Louis felt his anger flare. He turned to Liat.
“Is that why you slept with him?” he asked. “Were you sent to find out what you could by sharing his bed? I hope you paid for breakfast.”
Liat took a step forward. Epstein raised his other hand and she came to a halt against it, though her fingers continued signing rapidly.
Louis would have understood none of it had her lips not formed words in unison.
Most were profanities, but he could see the hurt in her eyes.
He did not take back what was said because he was convinced there was a veracity to it, even as he accepted that Liat cared deeply for Parker.
He wished only that he had kept his mouth shut.
What he had directed at her should have been beneath him.
Louis’s mind wandered elsewhere, drawn back decades to a labyrinth of cells beneath an ossuary in the Czech Republic, where a creature named Brightwell—his nature, too, less or more than human—sought to free an angel imprisoned in a statue.
Brightwell believed Parker to be like himself, one of the angels who rebelled against God and was punished with exile, the spiritual corruption of the worst of them reflected in a physical transformation, so they became blighted beings.
Parker rejected this assertion and put a bullet through Brightwell’s forehead, silencing him, and Louis had barely given him another thought, not until Brightwell returned years later in the guise of a boy, come to seek revenge in the Great North Woods.
It was not that Louis had failed to spot signs of the peculiar in Parker, which would have required a degree of self-delusion bordering on actual blindness.
But what if Brightwell was not wholly in error?
“Parker has brought too much attention to himself,” said Epstein. “There are others who now think as I do, and not all of them mean him well.”
Epstein’s hand loosened its grip on Louis. He sat back in the chair, his face suddenly gray with exhaustion.
“But for the moment,” he said, “Parker can wait. You have more pressing concerns. If Sturgis is telling the truth, he has been made an instrument of vengeance. If this vengeance is empyreal, then we must ask why you have been targeted. You, Louis: not your lover, not Parker, but you.”
Liat put a hand on Epstein’s shoulder. He held it, stroking her fingers gently. But still Liat would not look Louis in the eye.
“I hope Sturgis is unhinged,” said Epstein. “If he is not, then I hope he’s lying to cover a more prosaic motive. After you speak with him, you might tell me what he says, no matter how self-serving.”
“I will,” said Louis. “Is there anything I can do for you, anything that might ease what’s to come?”
“It is kind of you to ask, but no. I have money, which will pay for the best of care, and I have Liat. A man could have far less and be thankful.”
The two men stood. Epstein embraced Louis, and for a moment, Louis, who could not recall when last he had been held by anyone but Angel, clasped Epstein gently to him.
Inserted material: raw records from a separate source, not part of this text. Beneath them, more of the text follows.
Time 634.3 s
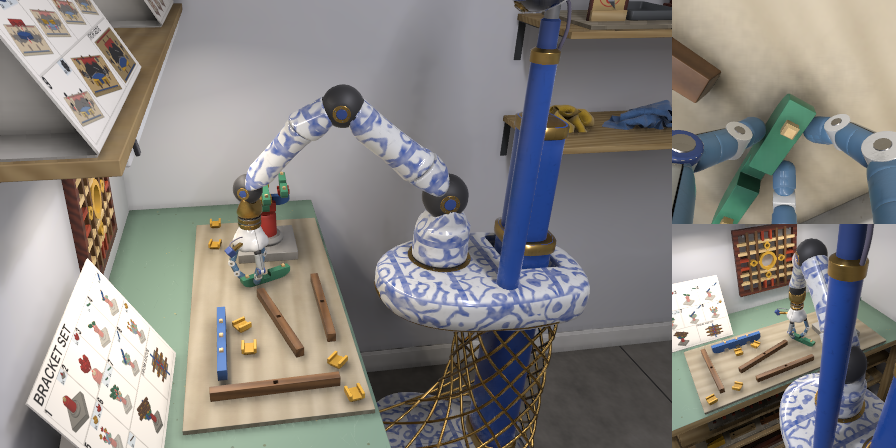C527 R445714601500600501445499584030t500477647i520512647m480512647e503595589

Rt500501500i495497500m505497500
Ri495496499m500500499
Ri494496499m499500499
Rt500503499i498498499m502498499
When they separated, Louis left without saying goodbye.
For the first time since Angel’s illness, he was afraid his voice might fail him.
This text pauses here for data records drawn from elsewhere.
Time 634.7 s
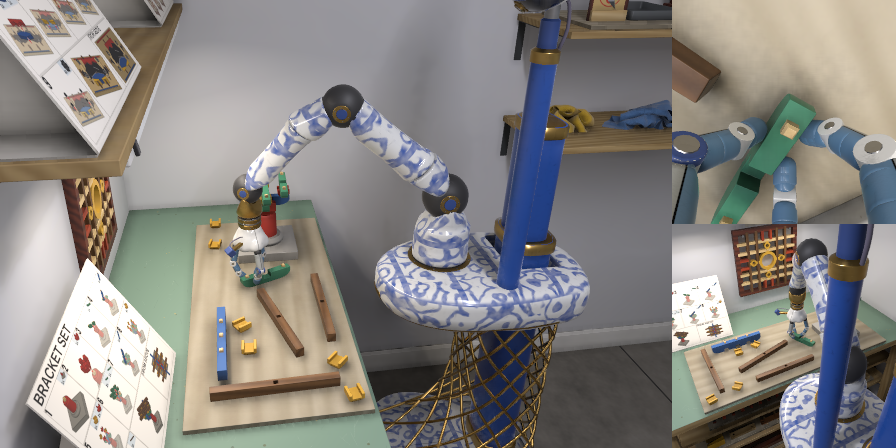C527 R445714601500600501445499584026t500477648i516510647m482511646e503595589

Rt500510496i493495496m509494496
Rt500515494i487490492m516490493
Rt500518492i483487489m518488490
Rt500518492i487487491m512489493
After Louis was gone, Liat signed to Epstein.
What did we do?
“We sowed a seed,” said Epstein.
Is he one of them?
“I can hardly ask you to sleep with him to find out.”
He should not have said what he did.
“He regretted it. I could see it in his face. But I was pressing him hard, and he too has his wrath. It is cold and hard, but wrath nonetheless.”
If he is of their nature, why did he fall?
“I hoped I might live long enough to find out,” Epstein replied, “but I fear it is not to be.”